= George Hewitt Myers =

George Hewitt Myers (September 10, 1875 – December 23, 1957) was an American forester and philanthropist.

He was born in Cleveland, Ohio and graduated from Yale College in 1898 and was the heir to the Bristol-Myers pharmaceutical fortune. He pursued graduate work in English at Harvard from 1898 to 1899. He graduated in the first class of Yale Forest School with a degree of Master of Forestry in 1902. He began acquiring land in Union, Connecticut about 1909. In 1917 the Yale School of Forestry began using the Myers property for field instruction. Around 1929 Myers arranged to donate his forest land to Yale University. The Yale School of Forestry summer camp buildings were constructed on the former Morse farm on the property in 1933; the ownership of the forest was transferred to Yale in 1934. The Yale Myers Forest is managed by the Yale School of Forestry as a multiple-use working forest.

Myers began collecting textiles in 1896 with a rug he bought for his room at Yale University. He donated his collection to found The Textile Museum in Washington, D.C. in 1925, which was housed in the George Hewitt Myers House (2310 S Street), designed by John Russell Pope, which was built in 1912, and in the Martha S. Tucker House (2320 S Street), built in 1908 (Wood, Donn & Deming, architects). Since 2014, the Museum has relocated and is now part of George Washington University.

Myers died in 1957, followed shortly in death by his three children: daughter Persis Chase in 1958, daughter Mary Hewitt in 1959, and daughter Louise Chase in 1960. His wife, Louise Stoddard Chase, assumed Myers' duties on the board of trustees at The Textile Museum from the time of his death through 1958.

When Myers first purchased a few rugs in the 1890s – a group of late 19th-century Turkish and Caucasian village rugs – he did not anticipate buying several thousand textiles. As the years passed and his finances allowed, however, his interests grew to include other types of non-Western textiles along with examples from earlier periods. He began collecting classical silk textiles and carpets from the court workshops of Safavid Iran, Ottoman Turkey and Mughal India; early Islamic textiles, including inscribed textiles called tiraz from western Asia, Egypt and Yemen; late antique textiles from Egypt; Indian resist-dyed cotton fabrics found in Fustat, Egypt; and archaeological textiles from Peru; as well as colonial and later pieces from South and Central America.

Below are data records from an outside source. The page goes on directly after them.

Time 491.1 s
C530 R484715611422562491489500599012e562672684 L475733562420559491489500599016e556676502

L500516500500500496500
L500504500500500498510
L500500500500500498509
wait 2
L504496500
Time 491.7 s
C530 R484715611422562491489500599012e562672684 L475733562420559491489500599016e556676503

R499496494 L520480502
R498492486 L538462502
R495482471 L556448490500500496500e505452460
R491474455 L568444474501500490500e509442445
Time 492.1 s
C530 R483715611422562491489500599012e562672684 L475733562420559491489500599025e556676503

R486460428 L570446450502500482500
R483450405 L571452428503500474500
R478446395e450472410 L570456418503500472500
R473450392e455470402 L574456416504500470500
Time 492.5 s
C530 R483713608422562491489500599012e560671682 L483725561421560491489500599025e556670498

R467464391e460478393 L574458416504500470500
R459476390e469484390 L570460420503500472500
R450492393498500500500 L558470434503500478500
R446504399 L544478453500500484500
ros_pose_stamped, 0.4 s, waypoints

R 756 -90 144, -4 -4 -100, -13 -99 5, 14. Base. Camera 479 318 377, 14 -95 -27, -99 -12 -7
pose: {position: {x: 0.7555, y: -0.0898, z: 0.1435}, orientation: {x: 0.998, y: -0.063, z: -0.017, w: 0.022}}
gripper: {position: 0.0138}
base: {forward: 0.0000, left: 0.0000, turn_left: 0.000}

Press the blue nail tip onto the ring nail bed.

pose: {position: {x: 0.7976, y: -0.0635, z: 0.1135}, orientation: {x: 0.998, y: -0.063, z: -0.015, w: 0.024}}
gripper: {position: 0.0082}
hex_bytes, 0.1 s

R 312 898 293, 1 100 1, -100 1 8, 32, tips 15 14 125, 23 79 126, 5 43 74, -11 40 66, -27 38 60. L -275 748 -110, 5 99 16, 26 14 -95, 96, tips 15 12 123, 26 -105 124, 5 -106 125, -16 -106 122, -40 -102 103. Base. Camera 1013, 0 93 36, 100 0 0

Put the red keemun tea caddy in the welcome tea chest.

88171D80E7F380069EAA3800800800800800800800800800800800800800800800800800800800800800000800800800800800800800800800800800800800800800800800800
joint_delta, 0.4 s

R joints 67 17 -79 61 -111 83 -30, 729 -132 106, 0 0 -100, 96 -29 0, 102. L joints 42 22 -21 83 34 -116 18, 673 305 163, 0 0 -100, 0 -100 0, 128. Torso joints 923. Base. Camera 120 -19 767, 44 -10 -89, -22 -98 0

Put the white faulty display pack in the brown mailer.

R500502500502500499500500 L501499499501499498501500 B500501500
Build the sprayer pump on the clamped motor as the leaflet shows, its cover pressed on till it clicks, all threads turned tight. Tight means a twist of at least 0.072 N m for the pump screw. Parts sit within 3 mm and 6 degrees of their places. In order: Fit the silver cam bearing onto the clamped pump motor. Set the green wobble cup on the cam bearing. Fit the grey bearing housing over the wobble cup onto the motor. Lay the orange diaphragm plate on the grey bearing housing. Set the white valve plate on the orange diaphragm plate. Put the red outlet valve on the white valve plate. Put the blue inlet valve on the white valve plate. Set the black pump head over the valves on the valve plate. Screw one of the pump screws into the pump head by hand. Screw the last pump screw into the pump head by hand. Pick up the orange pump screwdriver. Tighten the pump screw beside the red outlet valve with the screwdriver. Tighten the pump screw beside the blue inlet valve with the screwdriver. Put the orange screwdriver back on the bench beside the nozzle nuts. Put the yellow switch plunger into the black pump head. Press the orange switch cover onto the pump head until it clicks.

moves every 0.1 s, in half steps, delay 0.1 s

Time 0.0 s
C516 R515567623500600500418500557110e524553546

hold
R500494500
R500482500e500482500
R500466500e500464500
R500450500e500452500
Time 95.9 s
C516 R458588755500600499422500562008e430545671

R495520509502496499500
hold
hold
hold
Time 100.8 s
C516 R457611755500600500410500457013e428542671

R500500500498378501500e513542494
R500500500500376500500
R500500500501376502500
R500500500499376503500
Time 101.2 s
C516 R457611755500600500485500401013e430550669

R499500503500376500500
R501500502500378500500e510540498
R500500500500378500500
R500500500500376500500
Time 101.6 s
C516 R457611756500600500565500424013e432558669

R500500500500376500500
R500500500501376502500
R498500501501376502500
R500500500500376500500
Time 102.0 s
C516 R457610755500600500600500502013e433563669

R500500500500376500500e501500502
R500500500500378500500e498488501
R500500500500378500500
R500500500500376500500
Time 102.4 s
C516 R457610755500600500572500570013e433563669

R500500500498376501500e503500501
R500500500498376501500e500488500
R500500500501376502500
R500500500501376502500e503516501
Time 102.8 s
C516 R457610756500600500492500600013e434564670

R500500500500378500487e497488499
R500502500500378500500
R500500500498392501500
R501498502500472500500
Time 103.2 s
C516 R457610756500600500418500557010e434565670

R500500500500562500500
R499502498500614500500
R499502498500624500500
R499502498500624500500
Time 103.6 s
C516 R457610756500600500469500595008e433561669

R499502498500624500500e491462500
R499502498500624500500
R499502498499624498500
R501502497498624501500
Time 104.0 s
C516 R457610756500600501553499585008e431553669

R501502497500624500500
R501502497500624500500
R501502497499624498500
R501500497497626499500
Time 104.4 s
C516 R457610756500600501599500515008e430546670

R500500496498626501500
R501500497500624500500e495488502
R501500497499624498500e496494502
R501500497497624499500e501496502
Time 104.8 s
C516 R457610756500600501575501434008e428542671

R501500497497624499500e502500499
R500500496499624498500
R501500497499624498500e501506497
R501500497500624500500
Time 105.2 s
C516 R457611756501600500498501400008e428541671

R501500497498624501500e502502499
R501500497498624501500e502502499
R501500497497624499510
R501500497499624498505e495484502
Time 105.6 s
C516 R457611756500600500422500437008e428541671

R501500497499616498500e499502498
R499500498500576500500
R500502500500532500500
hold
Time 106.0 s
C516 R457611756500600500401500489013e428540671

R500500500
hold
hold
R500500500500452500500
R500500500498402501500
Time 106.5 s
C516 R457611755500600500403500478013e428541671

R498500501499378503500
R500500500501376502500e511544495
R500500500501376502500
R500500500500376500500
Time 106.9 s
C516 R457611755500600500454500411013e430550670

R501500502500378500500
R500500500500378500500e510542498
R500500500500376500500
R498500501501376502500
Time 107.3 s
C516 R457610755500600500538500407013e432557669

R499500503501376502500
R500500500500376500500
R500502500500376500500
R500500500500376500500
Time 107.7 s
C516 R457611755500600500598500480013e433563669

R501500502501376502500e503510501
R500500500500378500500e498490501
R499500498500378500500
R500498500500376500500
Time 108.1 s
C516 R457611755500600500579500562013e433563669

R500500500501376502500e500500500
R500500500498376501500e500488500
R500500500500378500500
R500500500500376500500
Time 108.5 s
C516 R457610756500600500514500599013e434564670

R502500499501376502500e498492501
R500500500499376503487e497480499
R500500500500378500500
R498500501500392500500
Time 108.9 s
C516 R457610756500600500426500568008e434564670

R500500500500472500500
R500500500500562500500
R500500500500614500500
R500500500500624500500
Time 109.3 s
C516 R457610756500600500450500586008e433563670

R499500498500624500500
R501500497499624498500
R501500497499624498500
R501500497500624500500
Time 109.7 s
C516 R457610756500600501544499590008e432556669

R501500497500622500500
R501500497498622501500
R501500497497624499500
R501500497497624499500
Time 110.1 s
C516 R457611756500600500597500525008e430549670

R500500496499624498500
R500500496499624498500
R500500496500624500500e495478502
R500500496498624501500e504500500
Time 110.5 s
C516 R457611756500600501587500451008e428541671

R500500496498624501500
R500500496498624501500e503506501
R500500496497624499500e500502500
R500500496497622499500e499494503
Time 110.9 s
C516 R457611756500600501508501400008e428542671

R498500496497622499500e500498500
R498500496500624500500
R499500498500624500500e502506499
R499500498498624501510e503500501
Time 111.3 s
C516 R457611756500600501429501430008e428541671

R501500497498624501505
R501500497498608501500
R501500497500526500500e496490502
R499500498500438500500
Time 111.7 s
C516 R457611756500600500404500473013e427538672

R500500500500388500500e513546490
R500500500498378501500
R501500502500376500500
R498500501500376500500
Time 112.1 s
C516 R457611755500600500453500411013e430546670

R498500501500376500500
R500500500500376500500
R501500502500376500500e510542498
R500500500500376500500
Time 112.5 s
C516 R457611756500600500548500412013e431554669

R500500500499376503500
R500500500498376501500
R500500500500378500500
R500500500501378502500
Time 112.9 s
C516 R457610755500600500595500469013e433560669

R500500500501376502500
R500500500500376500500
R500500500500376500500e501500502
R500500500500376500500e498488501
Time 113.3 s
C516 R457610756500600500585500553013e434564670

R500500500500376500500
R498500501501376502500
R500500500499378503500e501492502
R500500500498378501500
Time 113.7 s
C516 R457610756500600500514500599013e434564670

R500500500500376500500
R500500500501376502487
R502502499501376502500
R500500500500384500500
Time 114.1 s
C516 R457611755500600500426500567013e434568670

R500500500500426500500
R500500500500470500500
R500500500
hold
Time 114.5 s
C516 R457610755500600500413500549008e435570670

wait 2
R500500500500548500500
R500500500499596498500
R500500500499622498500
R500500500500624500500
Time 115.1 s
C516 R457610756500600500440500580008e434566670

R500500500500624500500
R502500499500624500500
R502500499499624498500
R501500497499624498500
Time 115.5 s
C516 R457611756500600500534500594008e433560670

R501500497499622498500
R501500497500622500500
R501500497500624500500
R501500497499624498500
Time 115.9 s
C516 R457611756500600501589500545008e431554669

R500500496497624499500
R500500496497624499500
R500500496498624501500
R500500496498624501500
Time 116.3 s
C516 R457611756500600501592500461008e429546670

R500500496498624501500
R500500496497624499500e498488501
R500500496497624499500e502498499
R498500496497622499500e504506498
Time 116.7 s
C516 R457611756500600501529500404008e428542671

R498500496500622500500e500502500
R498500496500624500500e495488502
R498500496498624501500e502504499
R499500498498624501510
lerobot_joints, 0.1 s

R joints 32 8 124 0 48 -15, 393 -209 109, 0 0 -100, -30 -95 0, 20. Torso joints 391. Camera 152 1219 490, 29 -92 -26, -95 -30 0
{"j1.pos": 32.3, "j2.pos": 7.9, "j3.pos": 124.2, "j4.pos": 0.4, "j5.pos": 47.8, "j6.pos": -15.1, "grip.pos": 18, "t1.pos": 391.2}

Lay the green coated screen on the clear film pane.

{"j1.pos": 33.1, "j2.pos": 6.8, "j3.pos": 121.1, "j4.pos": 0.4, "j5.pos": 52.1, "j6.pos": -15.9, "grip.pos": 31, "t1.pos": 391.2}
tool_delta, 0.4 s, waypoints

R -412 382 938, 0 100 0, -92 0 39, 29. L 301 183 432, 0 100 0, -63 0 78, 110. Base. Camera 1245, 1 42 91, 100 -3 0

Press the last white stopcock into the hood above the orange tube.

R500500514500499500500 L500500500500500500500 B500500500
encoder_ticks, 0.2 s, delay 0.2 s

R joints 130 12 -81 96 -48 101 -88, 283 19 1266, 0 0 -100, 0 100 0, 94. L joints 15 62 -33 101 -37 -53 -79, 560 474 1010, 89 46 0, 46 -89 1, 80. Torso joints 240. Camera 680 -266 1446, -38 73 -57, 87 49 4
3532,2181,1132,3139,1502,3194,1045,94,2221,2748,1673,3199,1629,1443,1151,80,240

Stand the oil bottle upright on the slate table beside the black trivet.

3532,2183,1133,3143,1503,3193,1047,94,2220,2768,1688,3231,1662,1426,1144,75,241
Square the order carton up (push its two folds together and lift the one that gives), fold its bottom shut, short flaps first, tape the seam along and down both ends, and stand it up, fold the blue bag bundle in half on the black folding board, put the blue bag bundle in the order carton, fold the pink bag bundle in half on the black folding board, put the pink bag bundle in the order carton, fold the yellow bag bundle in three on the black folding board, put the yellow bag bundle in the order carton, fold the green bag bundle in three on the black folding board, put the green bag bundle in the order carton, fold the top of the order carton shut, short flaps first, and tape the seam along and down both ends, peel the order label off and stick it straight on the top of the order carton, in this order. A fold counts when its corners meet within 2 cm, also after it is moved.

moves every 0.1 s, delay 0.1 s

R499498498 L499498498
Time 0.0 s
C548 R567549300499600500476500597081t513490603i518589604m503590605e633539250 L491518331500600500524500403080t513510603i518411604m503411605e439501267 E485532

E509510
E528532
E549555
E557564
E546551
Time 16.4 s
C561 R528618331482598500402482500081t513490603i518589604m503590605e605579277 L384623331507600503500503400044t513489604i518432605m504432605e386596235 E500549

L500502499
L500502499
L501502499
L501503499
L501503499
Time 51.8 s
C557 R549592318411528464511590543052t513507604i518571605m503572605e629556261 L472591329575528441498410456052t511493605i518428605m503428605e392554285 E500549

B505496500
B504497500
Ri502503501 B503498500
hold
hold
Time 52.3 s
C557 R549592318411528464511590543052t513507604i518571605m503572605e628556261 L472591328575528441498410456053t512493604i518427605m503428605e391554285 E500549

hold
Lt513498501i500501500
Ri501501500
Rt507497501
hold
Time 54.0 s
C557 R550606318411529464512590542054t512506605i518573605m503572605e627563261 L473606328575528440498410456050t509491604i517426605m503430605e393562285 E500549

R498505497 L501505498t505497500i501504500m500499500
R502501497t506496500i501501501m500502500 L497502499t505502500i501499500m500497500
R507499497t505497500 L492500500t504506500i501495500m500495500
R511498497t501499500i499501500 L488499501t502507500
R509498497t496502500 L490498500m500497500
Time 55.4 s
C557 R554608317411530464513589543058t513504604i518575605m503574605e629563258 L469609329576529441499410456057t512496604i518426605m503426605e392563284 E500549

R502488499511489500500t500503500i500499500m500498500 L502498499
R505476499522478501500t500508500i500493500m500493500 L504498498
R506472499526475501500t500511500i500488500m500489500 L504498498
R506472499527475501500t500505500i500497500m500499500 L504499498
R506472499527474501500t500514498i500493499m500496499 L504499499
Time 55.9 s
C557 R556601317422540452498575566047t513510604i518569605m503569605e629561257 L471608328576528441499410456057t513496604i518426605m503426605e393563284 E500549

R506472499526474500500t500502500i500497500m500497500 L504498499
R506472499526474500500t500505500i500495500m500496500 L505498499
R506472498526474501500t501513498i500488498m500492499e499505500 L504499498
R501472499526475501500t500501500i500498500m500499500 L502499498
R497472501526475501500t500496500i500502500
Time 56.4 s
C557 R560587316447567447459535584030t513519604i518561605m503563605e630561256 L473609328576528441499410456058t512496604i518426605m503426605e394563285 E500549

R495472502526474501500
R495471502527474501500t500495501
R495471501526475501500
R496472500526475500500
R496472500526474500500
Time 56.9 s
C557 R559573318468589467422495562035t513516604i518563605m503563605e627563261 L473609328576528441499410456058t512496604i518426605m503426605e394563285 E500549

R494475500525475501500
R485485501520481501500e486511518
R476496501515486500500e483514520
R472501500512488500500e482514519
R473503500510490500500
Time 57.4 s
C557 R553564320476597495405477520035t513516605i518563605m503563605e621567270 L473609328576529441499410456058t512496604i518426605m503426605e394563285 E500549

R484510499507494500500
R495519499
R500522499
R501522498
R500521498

In the early 1920s, Myers’ focus shifted to the meaning of these objects, and he set out to widen the scope of knowledge about textiles. He established The Textile Museum in 1925, and by the late 1930s, the breadth and depth of Myers’ textile collection rendered it internationally significant.

When Myers died in 1957, The Textile Museum’s collections included 3,100 textiles from Asia and Africa and 1,500 textiles from the Americas. Today the Museum’s collections include more than 18,000 textiles from around the world.